16 Oct, 2020

1 commit


11 Oct, 2020

2 commits

  • The msk can close MP_JOIN subflows if the initial handshake
    fails. Currently such subflows are kept alive in the
    conn_list until the msk itself is closed.

    Beyond the wasted memory, we could end-up sending the
    DATA_FIN and the DATA_FIN ack on such socket, even after a
    reset.

    Fixes: 43b54c6ee382 ("mptcp: Use full MPTCP-level disconnect state machine")
    Reviewed-by: Mat Martineau
    Signed-off-by: Paolo Abeni
    Signed-off-by: Jakub Kicinski

    Paolo Abeni
     
  • Additional/MP_JOIN subflows that do not pass some initial handshake
    tests currently causes fallback to TCP. That is an RFC violation:
    we should instead reset the subflow and leave the the msk untouched.

    Closes: https://github.com/multipath-tcp/mptcp_net-next/issues/91
    Fixes: f296234c98a8 ("mptcp: Add handling of incoming MP_JOIN requests")
    Reviewed-by: Mat Martineau
    Signed-off-by: Paolo Abeni
    Signed-off-by: Jakub Kicinski

    Paolo Abeni
     

09 Oct, 2020

1 commit

  • using packetdrill it's possible to observe the same MPTCP DSN being acked
    by different subflows with DACK4 and DACK8. This is in contrast with what
    specified in RFC8684 §3.3.2: if an MPTCP endpoint transmits a 64-bit wide
    DSN, it MUST be acknowledged with a 64-bit wide DACK. Fix 'use_64bit_ack'
    variable to make it a property of MPTCP sockets, not TCP subflows.

    Fixes: a0c1d0eafd1e ("mptcp: Use 32-bit DATA_ACK when possible")
    Acked-by: Paolo Abeni
    Signed-off-by: Davide Caratti
    Reviewed-by: Mat Martineau
    Signed-off-by: Jakub Kicinski

    Davide Caratti
     

06 Oct, 2020

1 commit


04 Oct, 2020

1 commit

  • The MPTCP ADD_ADDR suboption with echo-flag=1 has no HMAC, the size is
    smaller than the one initially sent without echo-flag=1. We then need to
    use the correct size everywhere when we need this echo bit.

    Before this patch, the wrong size was reserved but the correct amount of
    bytes were written (and read): the remaining bytes contained garbage.

    Fixes: 6a6c05a8b016 ("mptcp: send out ADD_ADDR with echo flag")
    Closes: https://github.com/multipath-tcp/mptcp_net-next/issues/95
    Reported-and-tested-by: Davide Caratti
    Acked-by: Geliang Tang
    Signed-off-by: Matthieu Baerts
    Signed-off-by: David S. Miller

    Matthieu Baerts
     

30 Sep, 2020

1 commit

  • The peer may send a DATA_FIN mapping with either a 32-bit or 64-bit
    sequence number.

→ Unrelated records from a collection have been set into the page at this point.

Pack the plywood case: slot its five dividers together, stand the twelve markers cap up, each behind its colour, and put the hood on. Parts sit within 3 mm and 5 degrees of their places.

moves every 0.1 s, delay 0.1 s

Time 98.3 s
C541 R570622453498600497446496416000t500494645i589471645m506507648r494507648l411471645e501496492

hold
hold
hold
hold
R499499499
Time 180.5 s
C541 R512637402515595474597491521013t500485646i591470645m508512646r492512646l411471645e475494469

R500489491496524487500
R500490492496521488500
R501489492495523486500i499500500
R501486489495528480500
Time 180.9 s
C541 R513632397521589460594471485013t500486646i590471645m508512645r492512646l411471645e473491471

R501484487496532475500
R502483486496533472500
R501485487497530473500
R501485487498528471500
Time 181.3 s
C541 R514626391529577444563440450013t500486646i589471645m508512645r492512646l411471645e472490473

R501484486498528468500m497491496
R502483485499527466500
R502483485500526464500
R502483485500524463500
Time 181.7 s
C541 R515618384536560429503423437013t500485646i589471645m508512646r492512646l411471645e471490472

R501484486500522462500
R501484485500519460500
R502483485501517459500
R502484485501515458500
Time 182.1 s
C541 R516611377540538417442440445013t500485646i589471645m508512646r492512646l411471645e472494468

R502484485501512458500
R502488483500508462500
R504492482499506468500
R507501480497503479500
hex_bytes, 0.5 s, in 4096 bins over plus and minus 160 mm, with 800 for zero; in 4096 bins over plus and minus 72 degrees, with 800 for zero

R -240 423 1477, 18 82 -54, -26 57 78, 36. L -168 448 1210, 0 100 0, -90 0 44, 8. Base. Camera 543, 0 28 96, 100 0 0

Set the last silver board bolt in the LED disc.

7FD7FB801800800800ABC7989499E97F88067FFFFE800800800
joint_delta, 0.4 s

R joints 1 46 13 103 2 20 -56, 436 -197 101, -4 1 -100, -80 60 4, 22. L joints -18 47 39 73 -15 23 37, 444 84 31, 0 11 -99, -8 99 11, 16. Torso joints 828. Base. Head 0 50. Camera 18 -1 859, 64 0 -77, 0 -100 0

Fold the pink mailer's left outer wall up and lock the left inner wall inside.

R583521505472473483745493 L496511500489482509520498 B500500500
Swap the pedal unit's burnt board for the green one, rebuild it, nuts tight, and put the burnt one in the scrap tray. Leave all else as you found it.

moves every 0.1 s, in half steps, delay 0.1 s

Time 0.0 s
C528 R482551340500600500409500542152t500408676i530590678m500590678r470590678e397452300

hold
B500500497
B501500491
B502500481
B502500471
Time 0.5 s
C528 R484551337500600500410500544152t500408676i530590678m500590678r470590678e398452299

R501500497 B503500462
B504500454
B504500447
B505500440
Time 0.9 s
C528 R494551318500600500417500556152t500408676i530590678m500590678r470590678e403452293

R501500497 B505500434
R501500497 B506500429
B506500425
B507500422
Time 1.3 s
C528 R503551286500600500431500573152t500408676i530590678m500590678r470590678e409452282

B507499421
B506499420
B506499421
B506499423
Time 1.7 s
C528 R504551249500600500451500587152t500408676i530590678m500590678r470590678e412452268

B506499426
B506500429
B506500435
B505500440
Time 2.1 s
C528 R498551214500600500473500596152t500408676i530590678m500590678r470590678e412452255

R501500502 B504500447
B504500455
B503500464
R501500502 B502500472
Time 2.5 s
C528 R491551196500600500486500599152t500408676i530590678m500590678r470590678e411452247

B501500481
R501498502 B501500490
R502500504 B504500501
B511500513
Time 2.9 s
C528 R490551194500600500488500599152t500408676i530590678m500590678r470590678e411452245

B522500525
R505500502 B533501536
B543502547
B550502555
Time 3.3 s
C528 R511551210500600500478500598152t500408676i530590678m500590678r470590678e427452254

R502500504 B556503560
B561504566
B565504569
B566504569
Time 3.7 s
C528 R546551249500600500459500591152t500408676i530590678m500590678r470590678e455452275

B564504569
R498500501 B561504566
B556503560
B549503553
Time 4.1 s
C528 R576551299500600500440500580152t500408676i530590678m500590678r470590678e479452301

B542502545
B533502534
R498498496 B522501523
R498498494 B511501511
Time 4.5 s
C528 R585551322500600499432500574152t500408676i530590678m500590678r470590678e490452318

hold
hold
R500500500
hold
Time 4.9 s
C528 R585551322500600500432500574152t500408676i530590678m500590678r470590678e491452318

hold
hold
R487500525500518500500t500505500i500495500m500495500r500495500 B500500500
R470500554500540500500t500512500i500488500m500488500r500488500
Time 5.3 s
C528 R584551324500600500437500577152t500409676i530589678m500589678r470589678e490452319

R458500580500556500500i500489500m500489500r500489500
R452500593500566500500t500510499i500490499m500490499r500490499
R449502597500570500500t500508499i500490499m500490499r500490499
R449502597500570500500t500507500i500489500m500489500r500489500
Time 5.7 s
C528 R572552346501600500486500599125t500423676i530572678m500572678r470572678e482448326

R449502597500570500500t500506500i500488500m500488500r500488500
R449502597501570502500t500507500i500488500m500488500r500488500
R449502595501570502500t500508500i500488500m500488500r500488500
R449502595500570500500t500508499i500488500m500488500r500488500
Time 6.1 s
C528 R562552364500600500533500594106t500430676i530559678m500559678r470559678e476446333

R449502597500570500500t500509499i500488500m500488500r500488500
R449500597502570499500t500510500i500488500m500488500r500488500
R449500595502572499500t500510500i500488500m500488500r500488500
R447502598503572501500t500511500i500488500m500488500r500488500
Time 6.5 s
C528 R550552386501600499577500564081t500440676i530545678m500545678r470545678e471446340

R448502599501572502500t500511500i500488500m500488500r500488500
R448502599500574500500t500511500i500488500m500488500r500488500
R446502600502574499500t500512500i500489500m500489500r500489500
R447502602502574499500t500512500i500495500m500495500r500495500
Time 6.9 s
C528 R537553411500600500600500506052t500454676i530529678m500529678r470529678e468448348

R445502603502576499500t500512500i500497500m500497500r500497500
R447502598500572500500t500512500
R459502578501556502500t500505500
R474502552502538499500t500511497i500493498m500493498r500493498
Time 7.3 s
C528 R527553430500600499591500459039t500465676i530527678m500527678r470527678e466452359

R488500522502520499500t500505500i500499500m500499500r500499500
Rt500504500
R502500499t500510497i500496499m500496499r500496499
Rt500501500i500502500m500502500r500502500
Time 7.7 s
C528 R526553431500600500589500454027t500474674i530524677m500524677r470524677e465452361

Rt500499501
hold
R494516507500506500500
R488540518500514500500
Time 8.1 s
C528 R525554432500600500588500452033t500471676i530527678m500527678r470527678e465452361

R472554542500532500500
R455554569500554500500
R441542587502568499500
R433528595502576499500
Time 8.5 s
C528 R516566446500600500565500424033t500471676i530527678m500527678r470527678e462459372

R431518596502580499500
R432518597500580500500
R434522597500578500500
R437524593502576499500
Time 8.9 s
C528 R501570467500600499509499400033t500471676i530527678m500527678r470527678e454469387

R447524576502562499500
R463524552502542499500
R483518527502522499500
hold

When a 32-bit sequence number is received for the
    DATA_FIN, it must be expanded to 64 bits before comparing it to the
    last acked sequence number. This expansion was missing.

    Closes: https://github.com/multipath-tcp/mptcp_net-next/issues/93
    Fixes: 3721b9b64676 ("mptcp: Track received DATA_FIN sequence number and add related helpers")
    Signed-off-by: Mat Martineau
    Signed-off-by: David S. Miller

    Mat Martineau
     

25 Sep, 2020

8 commits

  • This patch implemented the retransmition of ADD_ADDR when no ADD_ADDR echo
    is received. It added a timer with the announced address. When timeout
    occurs, ADD_ADDR will be retransmitted.

    Suggested-by: Mat Martineau
    Suggested-by: Paolo Abeni
    Acked-by: Paolo Abeni
    Signed-off-by: Geliang Tang
    Reviewed-by: Mat Martineau
    Signed-off-by: David S. Miller

    Geliang Tang
     
  • This patch added a new helper named mptcp_destroy_common containing the
    shared code between mptcp_destroy() and mptcp_sock_destruct().

    Suggested-by: Paolo Abeni
    Signed-off-by: Geliang Tang
    Reviewed-by: Mat Martineau
    Signed-off-by: David S. Miller

    Geliang Tang
     
  • This patch implemented the local subflow removing function,
    mptcp_pm_remove_subflow, it simply called mptcp_pm_nl_rm_subflow_received
    under the PM spin lock.

    We use mptcp_pm_remove_subflow to remove a local subflow, so change it's
    argument from remote_id to local_id.

    We check subflow->local_id in mptcp_pm_nl_rm_subflow_received to remove
    a subflow.

    Suggested-by: Matthieu Baerts
    Suggested-by: Paolo Abeni
    Suggested-by: Mat Martineau
    Signed-off-by: Geliang Tang
    Reviewed-by: Mat Martineau
    Signed-off-by: David S. Miller

    Geliang Tang
     
  • This patch implements the remove announced addr and subflow logic in PM
    netlink.

    When the PM netlink removes an address, we traverse all the existing msk
    sockets to find the relevant sockets.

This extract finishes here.